Разве трусам даны эти руки,
Этот острый, уверенный взгляд,
Что умеет на вражьи фелуки
Неожиданно бросить фрегат,
Меткой пулей, острогой железной
Настигать исполинских китов
И приметить в ночи многозвездной
Охранительный свет маяков?
1908
Наш ответ "Пьяному кораблю", к чему прямо подталкивала концовка Рембо: "Надоели торговые чванные флаги / И на каторжных страшных понтонах огни". (Перевод Павла Антокольского; позже я прочел полдюжины других, не хуже, а может, и лучше, но баллада Рембо так и осталась для меня в этой версии: козыри юношеского чтения, врезающегося навсегда.)
Конечно, в "Капитанах" — ни философичности, ни размаха "Пьяного корабля", но помещались они все-таки в этот ряд. Не в геологическую же, таежно-дорожную бардовскую романтику — в сущности, единственную тогда, в 70-е, кроме предписанной комсомольско-революционной. Гумилев делался противовесом и вызовом гитарному запаху тайги и солнышку лесному. Господи, все же очень серьезно: "Помпей у пиратов", полундра!
Абиссиния, Мадагаскар, Египет, Китай, Лаос, Византия, Исландия викингов, Флоренция Кватроченто, Древний Рим... Чем дальше вдаль и вглубь — тем эффектнее. Неслыханные имена, неведомые земли. "Агра" рифмуется с "онагром" — это кто такие? В прозе Гумилев другой. "Африканская охота" — деловита, суховата, точна. А та же Африка в стихах — чужая абстракция, прихотливая и непонятная, как пятна на леопардовой шкуре: "Абиссинец поет, и рыдает багана, / Воскрешая минувшее, полное чар; / Было время, когда перед озером Тана / Королевской столицей взносился Гондар". Сгущение экзотики — бешеное, почти пародийное.
Пародии и возникали. Только любителям известна африканская поэма Гумилева "Мик", написанная размером "Мцыри" ("Ты слушать исповедь мою / Сюда пришел, благодарю") и невольно юмористически перепевающая Лермонтова: "Угрюмо слушал павиан / О мальчике из дальних стран, / Что хочет, свой покинув дом, / Стать обезьяньим королем". Но все знают "Крокодила" Чуковского, который уже впрямую насмешничал над Гумилевым: "И встал печальный Крокодил / И медленно заговорил: / "Узнайте, милые друзья, / Потрясена душа моя. / Я столько горя видел там, / Что даже ты, Гиппопотам, / И то завыл бы, как щенок, / Когда б его увидеть мог".

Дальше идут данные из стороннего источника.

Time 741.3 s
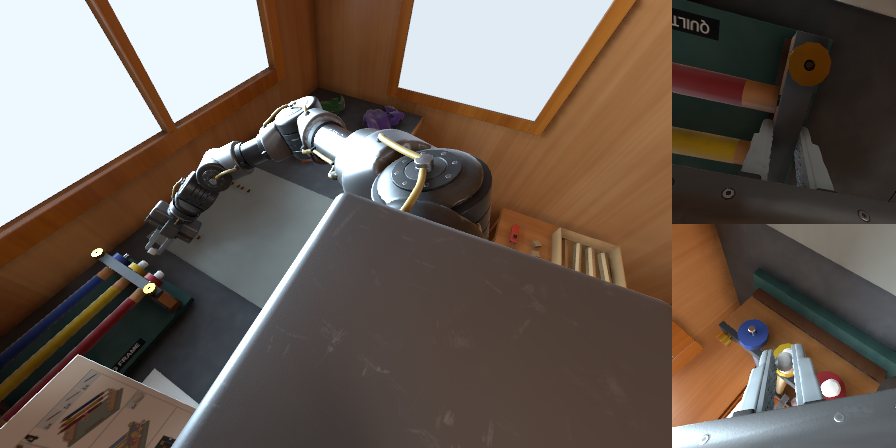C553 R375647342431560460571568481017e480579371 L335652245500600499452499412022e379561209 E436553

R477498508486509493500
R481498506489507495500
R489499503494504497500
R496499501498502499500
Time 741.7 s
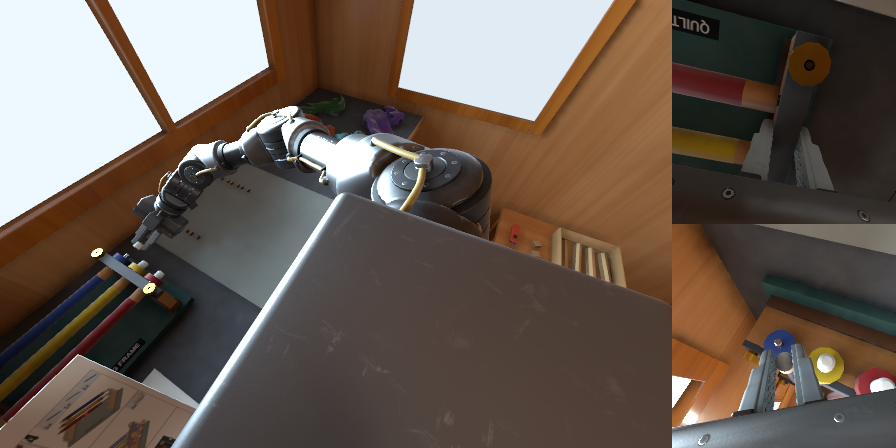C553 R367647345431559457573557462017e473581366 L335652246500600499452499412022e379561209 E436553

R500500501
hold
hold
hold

Меня в молодости экзотический перебор не смущал ничуть, только радовал: этого и не хватало. Позже я научился различать за аграми-онаграми другой голос, но уж очень редко он слышен. Орнаментальность и легковесность ощущалась и тогда, в период молодого захлеба Помпеем у пиратов, но гумилевский орнамент был ослепительно ярок, не чета худосочному монохрому бардов. И еще: окружающие романтики, так или иначе, хранили верность завету "возьмемся за руки, друзья". У Гумилева ничего вместе со всеми, у него романтизм настоящий — то есть сугубо индивидуалистический. Иглой по карте, тростью по ботфортам, брабантской манжетой по трепещущей душе — взявшись за руки, не получится.
Последний раз в своей жизни он намечал дерзостный путь по карте разорванной России в 1921 году. По свидетельству С.Познера, отца младшего из "серапионовых братьев" и двоюродного деда телезвезды, Гумилев говорил: "Вот наступит лето, возьму в руки палку, мешок за плечи и уйду за границу, как-нибудь проберусь". Лето пришло и почти уже кончилось, когда 25 августа Николая Гумилева расстреляли.